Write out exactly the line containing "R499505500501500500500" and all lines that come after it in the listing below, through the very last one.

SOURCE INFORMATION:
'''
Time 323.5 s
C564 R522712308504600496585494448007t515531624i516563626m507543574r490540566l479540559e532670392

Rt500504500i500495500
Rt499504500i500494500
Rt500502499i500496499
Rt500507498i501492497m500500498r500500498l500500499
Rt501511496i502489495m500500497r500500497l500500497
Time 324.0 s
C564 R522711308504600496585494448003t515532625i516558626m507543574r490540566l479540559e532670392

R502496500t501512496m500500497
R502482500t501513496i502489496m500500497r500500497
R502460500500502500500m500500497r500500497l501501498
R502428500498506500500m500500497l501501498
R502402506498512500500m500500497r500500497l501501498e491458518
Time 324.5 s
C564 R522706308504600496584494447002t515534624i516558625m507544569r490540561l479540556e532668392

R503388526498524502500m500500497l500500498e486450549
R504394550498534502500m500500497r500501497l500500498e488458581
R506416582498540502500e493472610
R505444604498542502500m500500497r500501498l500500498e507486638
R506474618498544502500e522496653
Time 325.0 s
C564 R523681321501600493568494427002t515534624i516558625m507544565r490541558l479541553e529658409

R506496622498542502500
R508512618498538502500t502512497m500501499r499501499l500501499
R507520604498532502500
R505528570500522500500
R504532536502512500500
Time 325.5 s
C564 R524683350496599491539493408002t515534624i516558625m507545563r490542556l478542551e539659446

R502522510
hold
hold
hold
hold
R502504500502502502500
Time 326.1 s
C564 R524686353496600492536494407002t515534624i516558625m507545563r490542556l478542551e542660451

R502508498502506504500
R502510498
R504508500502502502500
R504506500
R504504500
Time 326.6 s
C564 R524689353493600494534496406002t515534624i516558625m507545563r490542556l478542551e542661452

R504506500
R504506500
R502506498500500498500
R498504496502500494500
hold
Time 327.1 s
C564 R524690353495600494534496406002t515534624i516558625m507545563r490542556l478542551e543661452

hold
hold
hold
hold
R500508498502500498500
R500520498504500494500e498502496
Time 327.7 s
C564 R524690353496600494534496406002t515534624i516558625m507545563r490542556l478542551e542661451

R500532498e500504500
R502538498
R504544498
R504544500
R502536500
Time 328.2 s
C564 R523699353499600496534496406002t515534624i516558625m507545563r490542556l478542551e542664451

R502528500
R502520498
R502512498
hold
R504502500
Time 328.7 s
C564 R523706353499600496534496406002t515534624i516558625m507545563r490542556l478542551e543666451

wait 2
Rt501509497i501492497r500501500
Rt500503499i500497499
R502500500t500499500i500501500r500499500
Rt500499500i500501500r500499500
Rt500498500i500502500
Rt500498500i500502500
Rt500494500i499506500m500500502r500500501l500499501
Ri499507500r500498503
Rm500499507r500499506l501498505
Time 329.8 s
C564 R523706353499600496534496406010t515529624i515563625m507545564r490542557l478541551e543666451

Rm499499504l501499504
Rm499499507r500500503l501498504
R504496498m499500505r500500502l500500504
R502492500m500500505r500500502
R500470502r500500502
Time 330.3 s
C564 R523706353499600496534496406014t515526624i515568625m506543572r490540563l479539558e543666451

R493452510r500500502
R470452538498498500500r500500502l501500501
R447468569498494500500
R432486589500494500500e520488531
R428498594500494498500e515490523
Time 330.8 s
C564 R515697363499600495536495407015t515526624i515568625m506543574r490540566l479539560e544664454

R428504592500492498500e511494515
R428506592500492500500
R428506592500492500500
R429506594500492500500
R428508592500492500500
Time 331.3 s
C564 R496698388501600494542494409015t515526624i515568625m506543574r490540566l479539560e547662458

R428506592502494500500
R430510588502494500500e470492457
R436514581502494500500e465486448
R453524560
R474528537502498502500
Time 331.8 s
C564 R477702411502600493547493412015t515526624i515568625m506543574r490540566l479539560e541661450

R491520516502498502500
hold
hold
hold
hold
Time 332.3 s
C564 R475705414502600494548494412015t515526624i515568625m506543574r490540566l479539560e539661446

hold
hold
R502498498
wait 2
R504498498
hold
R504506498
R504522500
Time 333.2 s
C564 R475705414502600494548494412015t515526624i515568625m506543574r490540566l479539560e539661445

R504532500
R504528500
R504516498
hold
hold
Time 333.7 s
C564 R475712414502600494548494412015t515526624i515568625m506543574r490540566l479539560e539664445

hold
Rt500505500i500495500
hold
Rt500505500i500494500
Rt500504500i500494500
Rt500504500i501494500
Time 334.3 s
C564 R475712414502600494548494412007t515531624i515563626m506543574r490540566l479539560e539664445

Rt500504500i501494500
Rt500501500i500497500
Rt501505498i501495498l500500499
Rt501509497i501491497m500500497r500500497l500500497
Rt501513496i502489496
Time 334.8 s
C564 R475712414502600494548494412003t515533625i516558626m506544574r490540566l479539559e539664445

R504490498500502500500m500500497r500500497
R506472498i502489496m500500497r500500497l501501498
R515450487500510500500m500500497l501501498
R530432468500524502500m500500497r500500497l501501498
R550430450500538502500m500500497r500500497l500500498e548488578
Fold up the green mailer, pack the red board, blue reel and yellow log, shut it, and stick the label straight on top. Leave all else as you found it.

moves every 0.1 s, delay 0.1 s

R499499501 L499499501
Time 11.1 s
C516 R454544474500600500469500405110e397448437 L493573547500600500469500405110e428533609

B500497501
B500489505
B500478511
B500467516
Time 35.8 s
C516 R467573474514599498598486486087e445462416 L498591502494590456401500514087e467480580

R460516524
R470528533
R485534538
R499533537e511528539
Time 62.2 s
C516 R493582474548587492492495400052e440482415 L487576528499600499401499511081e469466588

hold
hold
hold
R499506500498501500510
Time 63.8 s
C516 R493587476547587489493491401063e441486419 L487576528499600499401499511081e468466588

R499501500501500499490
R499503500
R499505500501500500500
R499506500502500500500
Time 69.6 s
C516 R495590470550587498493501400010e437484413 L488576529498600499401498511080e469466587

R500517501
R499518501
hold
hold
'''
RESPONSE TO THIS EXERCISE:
R499505500501500500500
R499506500502500500500
Time 69.6 s
C516 R495590470550587498493501400010e437484413 L488576529498600499401498511080e469466587

R500517501
R499518501
hold
hold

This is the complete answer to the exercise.